Приближался Новый год, и в супермаркете уже давно разносились ароматы этого праздника. Повсюду висели сочные и крепкие окорока, блестящие от масла колбасы были скручены в связки, золотисто-оранжевые кумкваты [11] с малахитово-зелеными листьями были разложены аккуратными горками, сладкий аромат источали пирожные тирамису, тут и там лежали разноцветные макаруны, пудинги и бисквиты с зарумянившимися краями… В супермаркете было так много еды, что по всему телу невольно распространялось ощущение счастья, и если не думать о будущем или прошлом, то после прогулки в супермаркет можно было испытать чувство довольства.
Чэн Ю выбирал ингредиенты. Держа в левой руке большую пачку муки, а в правой – маленькую, рассматривал их с той же серьезностью, с какой изучал информацию перед консультацией.

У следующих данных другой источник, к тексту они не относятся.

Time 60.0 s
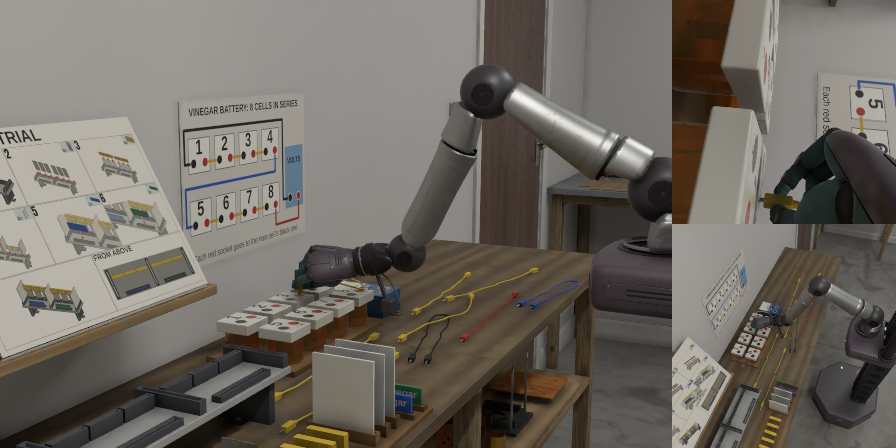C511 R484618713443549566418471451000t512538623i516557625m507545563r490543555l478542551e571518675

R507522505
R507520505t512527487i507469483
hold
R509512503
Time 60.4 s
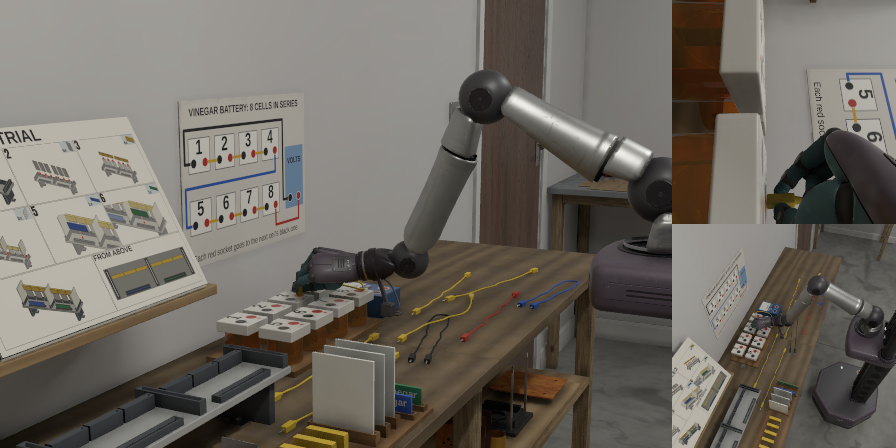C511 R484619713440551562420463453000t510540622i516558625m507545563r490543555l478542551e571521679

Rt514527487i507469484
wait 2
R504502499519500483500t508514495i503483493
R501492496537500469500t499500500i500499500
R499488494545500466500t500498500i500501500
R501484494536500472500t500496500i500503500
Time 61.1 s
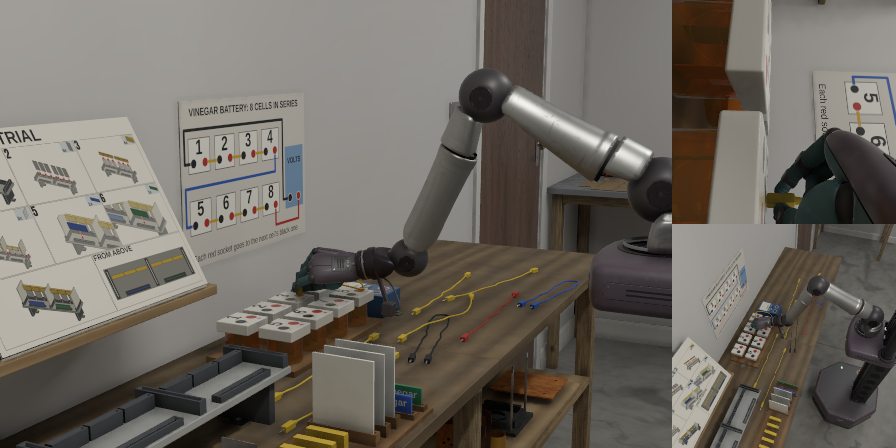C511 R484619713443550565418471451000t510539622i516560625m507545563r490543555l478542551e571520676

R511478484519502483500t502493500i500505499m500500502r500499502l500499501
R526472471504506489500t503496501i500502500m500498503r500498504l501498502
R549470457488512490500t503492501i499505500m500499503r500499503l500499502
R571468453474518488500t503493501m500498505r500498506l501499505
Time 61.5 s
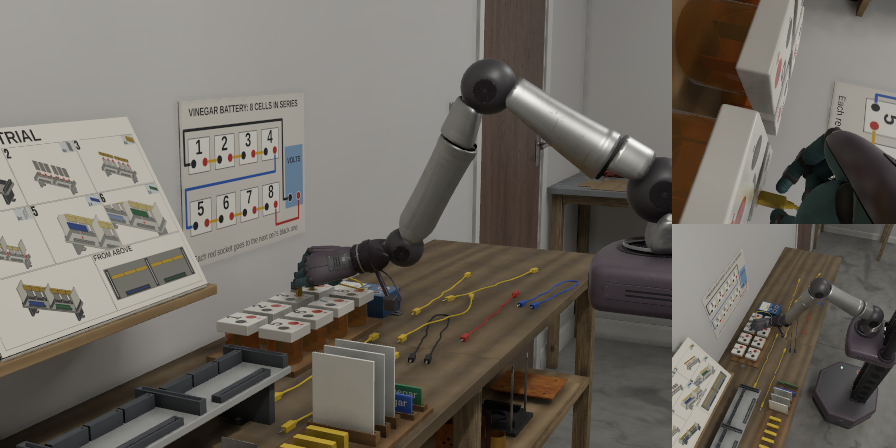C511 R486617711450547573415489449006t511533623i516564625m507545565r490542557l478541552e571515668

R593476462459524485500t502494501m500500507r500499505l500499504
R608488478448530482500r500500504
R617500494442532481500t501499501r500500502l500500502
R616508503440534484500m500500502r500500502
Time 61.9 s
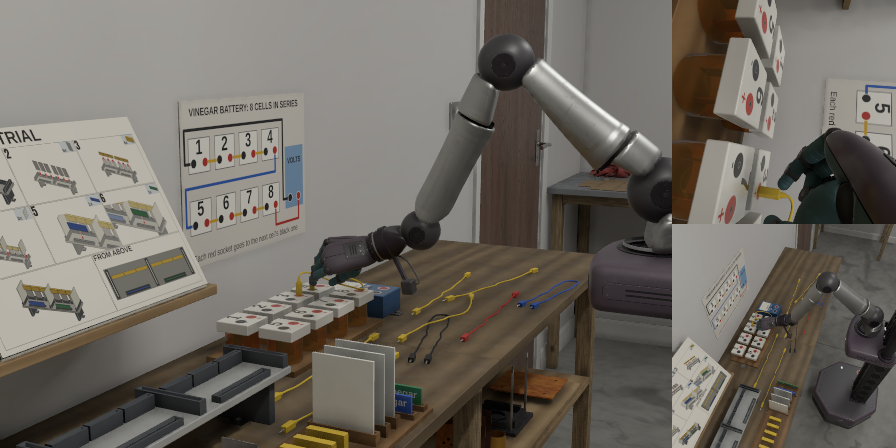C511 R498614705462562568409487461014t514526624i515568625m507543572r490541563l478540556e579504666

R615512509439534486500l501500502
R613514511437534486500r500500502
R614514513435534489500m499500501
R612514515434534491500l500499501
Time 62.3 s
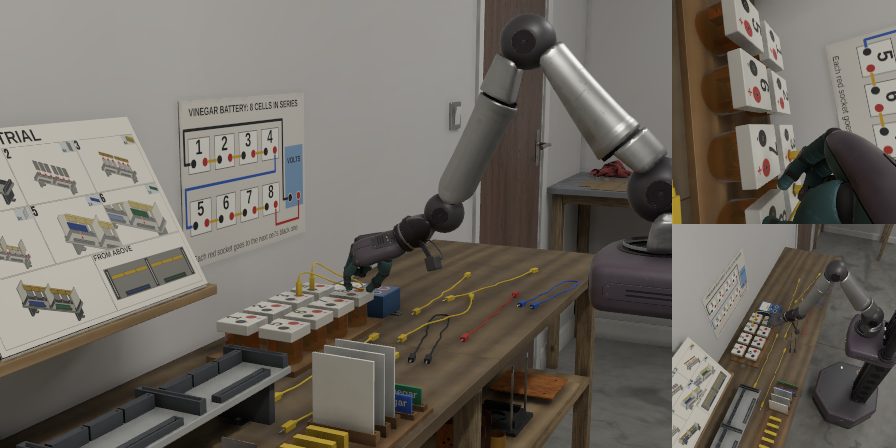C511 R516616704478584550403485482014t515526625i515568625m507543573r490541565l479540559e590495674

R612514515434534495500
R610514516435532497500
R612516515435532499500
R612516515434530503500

На лице его читалась полная сосредоточенность.
В его сознании сплелись ощущения счастья и тупой боли одновременно.
Он поднял взгляд, указал на муку и спросил мнения Лин.
Не раздумывая, ассистентка указала на маленькую пачку.
Лин вдруг почувствовала облегчение, ей показалось, что вот так, со стороны, наблюдать за ним, быть его помощницей, сопровождать его в те места, куда он хочет пройти, – возможно, это как раз та роль, которая ей подходит.
Девушка подошла к психотерапевту поближе и стала помогать ему, пока он искал все необходимые ингредиенты.
– Лин, ты даже не спросишь меня, что я хочу сделать со всеми этими продуктами?